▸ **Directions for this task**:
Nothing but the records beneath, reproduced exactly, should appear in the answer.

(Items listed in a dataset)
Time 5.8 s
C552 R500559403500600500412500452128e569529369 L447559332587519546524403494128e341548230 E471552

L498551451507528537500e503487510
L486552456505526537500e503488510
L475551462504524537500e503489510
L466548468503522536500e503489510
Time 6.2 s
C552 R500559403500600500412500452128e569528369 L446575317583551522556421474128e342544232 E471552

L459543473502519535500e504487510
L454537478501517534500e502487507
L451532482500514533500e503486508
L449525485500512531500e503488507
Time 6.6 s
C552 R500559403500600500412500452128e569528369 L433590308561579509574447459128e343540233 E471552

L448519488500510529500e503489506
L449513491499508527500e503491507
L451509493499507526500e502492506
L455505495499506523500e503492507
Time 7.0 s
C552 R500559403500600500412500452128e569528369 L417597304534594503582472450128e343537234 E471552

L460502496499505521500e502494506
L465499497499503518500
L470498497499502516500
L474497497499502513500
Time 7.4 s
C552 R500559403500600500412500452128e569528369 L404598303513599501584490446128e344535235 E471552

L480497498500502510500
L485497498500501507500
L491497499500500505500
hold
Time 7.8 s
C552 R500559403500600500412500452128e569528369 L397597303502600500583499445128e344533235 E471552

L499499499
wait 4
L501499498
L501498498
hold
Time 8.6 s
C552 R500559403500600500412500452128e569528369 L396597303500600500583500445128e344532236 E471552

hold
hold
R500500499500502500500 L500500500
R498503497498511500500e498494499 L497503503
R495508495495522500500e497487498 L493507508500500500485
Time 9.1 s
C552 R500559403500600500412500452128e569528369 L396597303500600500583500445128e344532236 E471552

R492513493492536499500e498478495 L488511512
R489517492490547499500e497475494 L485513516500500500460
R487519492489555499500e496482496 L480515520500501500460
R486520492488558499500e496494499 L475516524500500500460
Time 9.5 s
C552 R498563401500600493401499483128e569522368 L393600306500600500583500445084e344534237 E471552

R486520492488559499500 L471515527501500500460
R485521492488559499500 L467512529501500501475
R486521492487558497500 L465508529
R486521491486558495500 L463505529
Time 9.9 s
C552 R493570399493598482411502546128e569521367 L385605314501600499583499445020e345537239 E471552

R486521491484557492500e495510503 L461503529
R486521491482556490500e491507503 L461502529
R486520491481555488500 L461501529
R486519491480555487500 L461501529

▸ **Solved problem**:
Time 5.8 s
C552 R500559403500600500412500452128e569529369 L447559332587519546524403494128e341548230 E471552

L498551451507528537500e503487510
L486552456505526537500e503488510
L475551462504524537500e503489510
L466548468503522536500e503489510
Time 6.2 s
C552 R500559403500600500412500452128e569528369 L446575317583551522556421474128e342544232 E471552

L459543473502519535500e504487510
L454537478501517534500e502487507
L451532482500514533500e503486508
L449525485500512531500e503488507
Time 6.6 s
C552 R500559403500600500412500452128e569528369 L433590308561579509574447459128e343540233 E471552

L448519488500510529500e503489506
L449513491499508527500e503491507
L451509493499507526500e502492506
L455505495499506523500e503492507
Time 7.0 s
C552 R500559403500600500412500452128e569528369 L417597304534594503582472450128e343537234 E471552

L460502496499505521500e502494506
L465499497499503518500
L470498497499502516500
L474497497499502513500
Time 7.4 s
C552 R500559403500600500412500452128e569528369 L404598303513599501584490446128e344535235 E471552

L480497498500502510500
L485497498500501507500
L491497499500500505500
hold
Time 7.8 s
C552 R500559403500600500412500452128e569528369 L397597303502600500583499445128e344533235 E471552

L499499499
wait 4
L501499498
L501498498
hold
Time 8.6 s
C552 R500559403500600500412500452128e569528369 L396597303500600500583500445128e344532236 E471552

hold
hold
R500500499500502500500 L500500500
R498503497498511500500e498494499 L497503503
R495508495495522500500e497487498 L493507508500500500485
Time 9.1 s
C552 R500559403500600500412500452128e569528369 L396597303500600500583500445128e344532236 E471552

R492513493492536499500e498478495 L488511512
R489517492490547499500e497475494 L485513516500500500460
R487519492489555499500e496482496 L480515520500501500460
R486520492488558499500e496494499 L475516524500500500460
Time 9.5 s
C552 R498563401500600493401499483128e569522368 L393600306500600500583500445084e344534237 E471552

R486520492488559499500 L471515527501500500460
R485521492488559499500 L467512529501500501475
R486521492487558497500 L465508529
R486521491486558495500 L463505529
Time 9.9 s
C552 R493570399493598482411502546128e569521367 L385605314501600499583499445020e345537239 E471552

R486521491484557492500e495510503 L461503529
R486521491482556490500e491507503 L461502529
R486520491481555488500 L461501529
R486519491480555487500 L461501529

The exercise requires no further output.